The decision to adopt AI in a single family office is not a technology procurement exercise. It is a question of partnership, and it deserves the same rigour the office applies to every other significant relationship it enters. The vendor landscape is expanding quickly, and the claims made within it are not always matched by the substance behind them. A family office that approaches AI selection with the same discipline it brings to counterparty due diligence will make a significantly better decision than one that evaluates on capability alone.
This is a framework for doing that well.
The first and most consequential question to put to any AI vendor is architectural. Where, precisely, does the office's data reside, and what separates it from the data of other organisations using the same platform?
Many AI tools in the market operate on shared or commingled infrastructure. Data from different organisations passes through the same systems and processing layers, separated by logical boundaries rather than physical ones. For most enterprise use cases, that is an acceptable trade-off. For a single family office holding the complete financial picture of one family, including the details of their structures, intentions, and relationships, it is not.
The standard worth insisting on is physical data isolation: an environment that is architecturally distinct and dedicated entirely to the office's own data. A vendor that cannot describe this clearly, or that conflates logical separation with physical isolation, has not built a product for the SFO context.
Vendor assurances are not sufficient. The same standard of independent verification the office applies to its auditors, its custodians, and its counterparties should extend to its technology partners.
ISO 27001 certification and SOC II compliance are the recognised baseline for information security in this context. Both require independent audit and cover the processes, controls, and infrastructure a vendor uses to protect client data. The office should ask for current evidence of both, understand the scope of what each certification covers, and establish the frequency with which they are renewed. A vendor that holds these credentials and maintains them actively has made a demonstrable commitment to the standard. One that cannot produce them has not.
An AI that operates across an office's data environment must respect the access controls already in place within it. In practice, this means the system should query only the information held within the office's own database, and individual user permissions should be honoured throughout. A member of the team should see only what they are authorised to see; the AI should operate within precisely those same boundaries.

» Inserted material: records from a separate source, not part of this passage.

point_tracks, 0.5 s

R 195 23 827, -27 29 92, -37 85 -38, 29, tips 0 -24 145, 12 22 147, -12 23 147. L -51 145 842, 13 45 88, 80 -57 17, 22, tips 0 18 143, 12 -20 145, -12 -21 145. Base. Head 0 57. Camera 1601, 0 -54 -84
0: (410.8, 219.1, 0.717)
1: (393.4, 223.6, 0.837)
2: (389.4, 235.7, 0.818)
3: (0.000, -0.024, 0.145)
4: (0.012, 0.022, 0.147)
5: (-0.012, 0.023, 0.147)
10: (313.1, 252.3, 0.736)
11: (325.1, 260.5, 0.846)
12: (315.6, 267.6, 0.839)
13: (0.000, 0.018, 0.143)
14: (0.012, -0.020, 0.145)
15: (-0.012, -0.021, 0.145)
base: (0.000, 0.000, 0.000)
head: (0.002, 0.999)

This is not a technical nicety. It is a governance requirement. An AI that can surface information to a user beyond their authorised scope, or that can reach outside the office's data environment, does not meet the standard of control that SFO governance demands. The office should ask vendors to explain this in specific terms and satisfy itself that the answer is architecturally enforced rather than policy-dependent.

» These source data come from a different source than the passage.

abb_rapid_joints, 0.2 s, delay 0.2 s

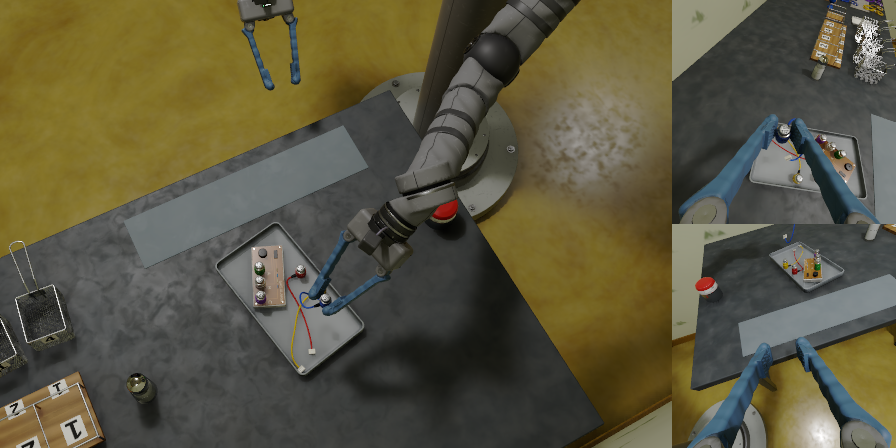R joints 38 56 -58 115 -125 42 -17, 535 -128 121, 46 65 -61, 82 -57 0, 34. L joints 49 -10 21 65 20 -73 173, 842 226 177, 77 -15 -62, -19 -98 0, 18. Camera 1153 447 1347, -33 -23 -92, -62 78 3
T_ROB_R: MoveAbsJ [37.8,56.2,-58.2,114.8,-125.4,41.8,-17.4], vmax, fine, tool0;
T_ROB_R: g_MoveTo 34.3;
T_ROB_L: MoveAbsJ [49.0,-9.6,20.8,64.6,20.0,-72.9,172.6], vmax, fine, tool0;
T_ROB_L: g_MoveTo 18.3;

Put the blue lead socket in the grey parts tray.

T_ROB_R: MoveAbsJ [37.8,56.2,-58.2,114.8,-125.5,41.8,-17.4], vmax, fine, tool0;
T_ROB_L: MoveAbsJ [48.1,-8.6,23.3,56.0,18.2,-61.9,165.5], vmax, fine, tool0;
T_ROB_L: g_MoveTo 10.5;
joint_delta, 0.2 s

Beyond the technical conditions, there is a more qualitative judgement to make. A vendor that was genuinely built for the family office context will demonstrate that understanding in how they speak about the problem, not just in how they describe their product.
They will understand that the office runs on discretion and that the relationship with the family is not a client relationship in the conventional sense. They will not offer features designed for institutional scale that have no relevance to a lean, specialist team. They will be able to speak to the specific operational challenges of the SFO, including the cost of repetitive data tasks, the pressure of ad hoc requests, and the importance of presenting information to the principal with confidence and accuracy.
A vendor that positions its product primarily through capability and speed, without demonstrating an understanding of the environment it is entering, has likely built for a different audience and adapted the messaging. That is a meaningful distinction.
A well-chosen AI partner will not be unsettled by this line of questioning. They will welcome it, because the standards described here are the ones they have already built to. The office's due diligence is, in that sense, a filter. The vendors that respond with transparency and specificity are those that have genuinely invested in getting this right. Those that deflect, generalise, or redirect toward capability before addressing governance have answered the question without meaning to.
The family office has always known how to identify a partner worthy of its trust. The process for evaluating an AI vendor is no different.